11月29日,周恩来和朱德赶到湘江边上的界首。根据他们的计算,即使到12月1日,军委纵队也不可能全部渡过湘江。此时,湘军进攻兵力超过红军阻击兵力的10倍以上。周恩来和朱德要求红一军团和红三军团无论如何要把敌人顶住,确保湘江上的通道完整和畅通。中共中央、中革军委、红军总政治部联名致第一军团和第三军团的电报中讲:“我们不为胜利者,即为战败者,胜负关系全局。”

11月30日上午,军委纵队的人马陆续到达湘江渡口。12月1日,中央红军阻击阵地上的告急电报一封接着一封,阻击战到了白热化状态,决定党中央和红军生死存亡的最后时刻到了。

红一军团第二师在距离全州16公里处的脚山铺一带构筑了第一道阻击阵地,冲击上来的湘军黑压压的一大片,把整个山坡都盖满了。湘军一轮又一轮地冲击,红军一次又一次地反击,厮杀声整整一个白天没有间断。聂荣臻政委提出战斗口号:生死存亡在此一战。

红三军团第五师奉命在距离湘江渡口70公里的新圩构筑阻击阵地,这是桂军向北攻击湘江渡口的必经之地。军团长彭德怀给师长李天佑的命令是:不惜一切代价在这里坚持4天。战斗异常惨烈,师参谋长牺牲了,师长李天佑拿起驳壳枪冲出指挥所,政委钟赤兵在15团团长、政委都负伤的情况下,冲出指挥所向15团的阵地冲过去。

红三军团第四师在界首构筑阻击阵地,这里距离军委纵队的渡江地点只有几里地,这里被烧成一片火海。位于最前沿的10团团长牺牲后,军团长彭德怀冲出指挥所奔上前沿,被在第四师前沿指挥的师政委黄克诚拦住。

第八军团是中央红军长征之前在苏区仓促组建的部队,几乎全部由没有任何战斗经验的新兵组成。
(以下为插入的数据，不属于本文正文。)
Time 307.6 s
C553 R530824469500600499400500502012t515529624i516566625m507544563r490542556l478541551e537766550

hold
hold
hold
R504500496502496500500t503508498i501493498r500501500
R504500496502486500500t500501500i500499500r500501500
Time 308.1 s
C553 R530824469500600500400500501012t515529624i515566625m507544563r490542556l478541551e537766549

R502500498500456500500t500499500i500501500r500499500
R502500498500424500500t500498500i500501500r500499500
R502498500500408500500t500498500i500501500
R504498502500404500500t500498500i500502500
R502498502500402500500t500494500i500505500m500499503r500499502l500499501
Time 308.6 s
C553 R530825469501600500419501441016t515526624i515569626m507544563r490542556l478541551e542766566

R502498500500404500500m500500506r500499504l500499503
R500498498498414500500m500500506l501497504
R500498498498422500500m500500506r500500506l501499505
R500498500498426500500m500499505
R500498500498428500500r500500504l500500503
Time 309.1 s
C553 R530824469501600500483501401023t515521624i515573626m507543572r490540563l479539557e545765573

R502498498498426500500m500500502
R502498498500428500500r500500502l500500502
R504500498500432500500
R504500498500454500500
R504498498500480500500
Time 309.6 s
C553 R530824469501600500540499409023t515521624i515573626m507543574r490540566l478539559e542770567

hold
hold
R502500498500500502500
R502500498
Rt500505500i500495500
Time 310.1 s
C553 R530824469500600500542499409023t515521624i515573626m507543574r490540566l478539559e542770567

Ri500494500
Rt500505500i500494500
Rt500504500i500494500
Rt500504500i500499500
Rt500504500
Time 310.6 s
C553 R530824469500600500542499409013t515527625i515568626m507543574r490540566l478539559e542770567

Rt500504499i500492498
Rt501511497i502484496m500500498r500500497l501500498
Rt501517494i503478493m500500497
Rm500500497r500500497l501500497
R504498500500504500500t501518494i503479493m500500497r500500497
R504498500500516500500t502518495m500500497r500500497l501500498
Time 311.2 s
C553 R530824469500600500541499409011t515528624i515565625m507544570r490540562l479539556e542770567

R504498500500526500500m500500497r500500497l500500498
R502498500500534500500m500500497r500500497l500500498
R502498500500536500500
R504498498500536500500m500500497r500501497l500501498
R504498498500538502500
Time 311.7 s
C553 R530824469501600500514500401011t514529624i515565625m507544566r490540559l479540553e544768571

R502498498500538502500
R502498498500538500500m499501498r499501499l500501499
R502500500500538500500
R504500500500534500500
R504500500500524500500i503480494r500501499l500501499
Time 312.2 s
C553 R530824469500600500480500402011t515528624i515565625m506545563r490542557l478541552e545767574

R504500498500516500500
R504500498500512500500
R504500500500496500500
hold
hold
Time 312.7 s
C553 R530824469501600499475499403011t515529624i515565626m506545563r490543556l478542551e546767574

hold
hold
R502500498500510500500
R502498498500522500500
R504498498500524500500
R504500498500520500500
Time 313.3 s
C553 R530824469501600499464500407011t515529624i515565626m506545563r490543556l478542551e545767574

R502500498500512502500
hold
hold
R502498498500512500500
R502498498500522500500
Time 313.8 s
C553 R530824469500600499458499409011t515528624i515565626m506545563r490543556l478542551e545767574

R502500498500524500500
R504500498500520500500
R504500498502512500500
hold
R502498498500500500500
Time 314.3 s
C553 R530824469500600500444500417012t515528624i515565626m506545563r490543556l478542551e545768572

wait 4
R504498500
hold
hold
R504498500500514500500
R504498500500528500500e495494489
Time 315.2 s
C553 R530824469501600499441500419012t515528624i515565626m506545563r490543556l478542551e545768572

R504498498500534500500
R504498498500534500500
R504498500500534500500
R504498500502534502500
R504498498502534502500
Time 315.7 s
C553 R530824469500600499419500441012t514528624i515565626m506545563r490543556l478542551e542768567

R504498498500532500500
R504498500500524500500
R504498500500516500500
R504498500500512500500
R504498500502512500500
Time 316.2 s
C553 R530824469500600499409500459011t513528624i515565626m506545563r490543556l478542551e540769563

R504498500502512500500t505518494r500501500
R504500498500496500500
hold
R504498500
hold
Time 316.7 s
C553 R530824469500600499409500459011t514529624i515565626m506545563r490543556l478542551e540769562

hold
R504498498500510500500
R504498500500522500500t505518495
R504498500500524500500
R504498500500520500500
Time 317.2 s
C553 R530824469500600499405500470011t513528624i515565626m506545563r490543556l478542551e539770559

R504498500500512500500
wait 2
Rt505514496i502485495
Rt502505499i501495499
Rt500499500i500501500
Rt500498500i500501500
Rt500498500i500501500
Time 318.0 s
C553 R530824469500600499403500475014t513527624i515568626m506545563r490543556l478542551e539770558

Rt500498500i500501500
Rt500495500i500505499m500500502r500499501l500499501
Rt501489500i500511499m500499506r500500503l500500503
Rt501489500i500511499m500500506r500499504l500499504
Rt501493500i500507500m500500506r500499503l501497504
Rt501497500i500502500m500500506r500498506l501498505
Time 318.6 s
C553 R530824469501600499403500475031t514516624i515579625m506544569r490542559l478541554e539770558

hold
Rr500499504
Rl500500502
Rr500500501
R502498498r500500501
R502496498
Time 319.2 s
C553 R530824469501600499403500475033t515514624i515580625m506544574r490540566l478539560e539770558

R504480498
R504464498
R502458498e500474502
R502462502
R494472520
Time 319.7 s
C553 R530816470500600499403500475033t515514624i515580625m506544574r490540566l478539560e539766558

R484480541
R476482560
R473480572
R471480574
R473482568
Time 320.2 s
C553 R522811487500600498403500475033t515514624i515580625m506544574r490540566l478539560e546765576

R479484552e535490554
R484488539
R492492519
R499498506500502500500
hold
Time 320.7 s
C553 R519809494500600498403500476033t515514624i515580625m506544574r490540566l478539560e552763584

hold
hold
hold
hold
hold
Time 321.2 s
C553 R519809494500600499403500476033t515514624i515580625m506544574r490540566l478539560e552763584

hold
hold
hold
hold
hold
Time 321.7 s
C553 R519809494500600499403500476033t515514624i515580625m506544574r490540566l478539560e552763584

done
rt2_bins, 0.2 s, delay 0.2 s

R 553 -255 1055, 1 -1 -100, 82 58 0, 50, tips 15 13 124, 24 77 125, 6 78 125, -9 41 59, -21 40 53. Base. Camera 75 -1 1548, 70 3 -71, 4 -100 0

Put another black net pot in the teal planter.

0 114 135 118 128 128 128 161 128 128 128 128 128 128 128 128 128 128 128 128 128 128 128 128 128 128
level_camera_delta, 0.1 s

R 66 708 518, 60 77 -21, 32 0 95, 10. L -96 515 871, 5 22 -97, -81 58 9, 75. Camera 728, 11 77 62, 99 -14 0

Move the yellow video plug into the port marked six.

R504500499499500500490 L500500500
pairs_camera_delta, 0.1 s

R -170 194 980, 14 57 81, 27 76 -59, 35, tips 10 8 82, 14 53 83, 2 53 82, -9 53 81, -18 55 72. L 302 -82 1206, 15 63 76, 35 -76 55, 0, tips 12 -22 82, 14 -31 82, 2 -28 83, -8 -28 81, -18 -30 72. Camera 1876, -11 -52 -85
这个军团的阻击战打得特别惨烈,这支从中央苏区出发时1万多人的部队,最后回到中央红军主力部队的战斗人员仅剩下1600人。

红五军团在掩护军委纵队安全的同时,还要掩护第八、第九军团向湘江渡口方向移动。红五军团第34师一直担负中央红军的后卫任务,在军委纵队全部渡过湘江之后,被阻止在湘江东岸,最后弹尽粮绝,大部壮烈牺牲。师长陈树湘腹部中弹,在昏迷中被俘。他躺在担架上,从腹部的伤口处把自己的肠子掏出来扯断,壮烈牺牲。

到12月1日下午5时30分,军委纵队全部渡过湘江。经此一战,中央红军由苏区出发时的8.6万人锐减到3万余人。中国工农红军遭遇了前所未有的重创,中国革命也遭遇了前所未有的重创。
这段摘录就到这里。